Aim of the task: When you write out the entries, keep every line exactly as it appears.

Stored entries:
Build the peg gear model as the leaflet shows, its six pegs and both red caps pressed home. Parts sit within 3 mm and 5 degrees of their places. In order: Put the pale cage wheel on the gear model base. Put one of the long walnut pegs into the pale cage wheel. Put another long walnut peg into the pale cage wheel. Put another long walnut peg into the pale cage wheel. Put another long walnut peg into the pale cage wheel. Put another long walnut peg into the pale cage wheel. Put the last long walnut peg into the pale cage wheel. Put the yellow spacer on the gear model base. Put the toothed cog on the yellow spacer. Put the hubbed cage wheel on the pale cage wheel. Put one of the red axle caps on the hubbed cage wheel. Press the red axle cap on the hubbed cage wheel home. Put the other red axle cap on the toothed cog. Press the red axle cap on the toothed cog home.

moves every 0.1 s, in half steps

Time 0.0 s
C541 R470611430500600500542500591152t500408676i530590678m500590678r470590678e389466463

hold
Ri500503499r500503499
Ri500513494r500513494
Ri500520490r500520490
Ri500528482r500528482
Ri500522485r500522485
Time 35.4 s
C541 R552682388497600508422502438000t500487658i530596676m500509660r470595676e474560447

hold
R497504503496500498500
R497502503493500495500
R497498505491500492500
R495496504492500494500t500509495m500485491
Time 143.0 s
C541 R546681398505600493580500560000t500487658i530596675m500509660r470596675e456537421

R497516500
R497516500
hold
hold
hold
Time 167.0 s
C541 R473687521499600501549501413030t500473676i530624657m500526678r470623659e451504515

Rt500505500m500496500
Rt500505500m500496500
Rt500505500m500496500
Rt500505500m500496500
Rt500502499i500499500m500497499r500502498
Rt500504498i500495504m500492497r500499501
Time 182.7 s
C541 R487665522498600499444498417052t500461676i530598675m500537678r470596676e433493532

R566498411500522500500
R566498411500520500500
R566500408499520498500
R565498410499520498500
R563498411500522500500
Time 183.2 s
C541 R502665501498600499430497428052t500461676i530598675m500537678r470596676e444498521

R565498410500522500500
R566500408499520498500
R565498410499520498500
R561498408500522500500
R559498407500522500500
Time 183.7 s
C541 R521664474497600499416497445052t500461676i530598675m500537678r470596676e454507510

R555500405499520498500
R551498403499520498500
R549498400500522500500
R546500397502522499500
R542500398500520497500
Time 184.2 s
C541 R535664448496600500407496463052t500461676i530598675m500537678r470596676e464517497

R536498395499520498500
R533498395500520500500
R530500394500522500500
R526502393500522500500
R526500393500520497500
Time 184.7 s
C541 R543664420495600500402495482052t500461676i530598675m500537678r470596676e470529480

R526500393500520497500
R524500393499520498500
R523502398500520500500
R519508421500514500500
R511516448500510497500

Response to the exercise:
Build the peg gear model as the leaflet shows, its six pegs and both red caps pressed home. Parts sit within 3 mm and 5 degrees of their places. In order: Put the pale cage wheel on the gear model base. Put one of the long walnut pegs into the pale cage wheel. Put another long walnut peg into the pale cage wheel. Put another long walnut peg into the pale cage wheel. Put another long walnut peg into the pale cage wheel. Put another long walnut peg into the pale cage wheel. Put the last long walnut peg into the pale cage wheel. Put the yellow spacer on the gear model base. Put the toothed cog on the yellow spacer. Put the hubbed cage wheel on the pale cage wheel. Put one of the red axle caps on the hubbed cage wheel. Press the red axle cap on the hubbed cage wheel home. Put the other red axle cap on the toothed cog. Press the red axle cap on the toothed cog home.

moves every 0.1 s, in half steps

Time 0.0 s
C541 R470611430500600500542500591152t500408676i530590678m500590678r470590678e389466463

hold
Ri500503499r500503499
Ri500513494r500513494
Ri500520490r500520490
Ri500528482r500528482
Ri500522485r500522485
Time 35.4 s
C541 R552682388497600508422502438000t500487658i530596676m500509660r470595676e474560447

hold
R497504503496500498500
R497502503493500495500
R497498505491500492500
R495496504492500494500t500509495m500485491
Time 143.0 s
C541 R546681398505600493580500560000t500487658i530596675m500509660r470596675e456537421

R497516500
R497516500
hold
hold
hold
Time 167.0 s
C541 R473687521499600501549501413030t500473676i530624657m500526678r470623659e451504515

Rt500505500m500496500
Rt500505500m500496500
Rt500505500m500496500
Rt500505500m500496500
Rt500502499i500499500m500497499r500502498
Rt500504498i500495504m500492497r500499501
Time 182.7 s
C541 R487665522498600499444498417052t500461676i530598675m500537678r470596676e433493532

R566498411500522500500
R566498411500520500500
R566500408499520498500
R565498410499520498500
R563498411500522500500
Time 183.2 s
C541 R502665501498600499430497428052t500461676i530598675m500537678r470596676e444498521

R565498410500522500500
R566500408499520498500
R565498410499520498500
R561498408500522500500
R559498407500522500500
Time 183.7 s
C541 R521664474497600499416497445052t500461676i530598675m500537678r470596676e454507510

R555500405499520498500
R551498403499520498500
R549498400500522500500
R546500397502522499500
R542500398500520497500
Time 184.2 s
C541 R535664448496600500407496463052t500461676i530598675m500537678r470596676e464517497

R536498395499520498500
R533498395500520500500
R530500394500522500500
R526502393500522500500
R526500393500520497500
Time 184.7 s
C541 R543664420495600500402495482052t500461676i530598675m500537678r470596676e470529480

R526500393500520497500
R524500393499520498500
R523502398500520500500
R519508421500514500500
R511516448500510497500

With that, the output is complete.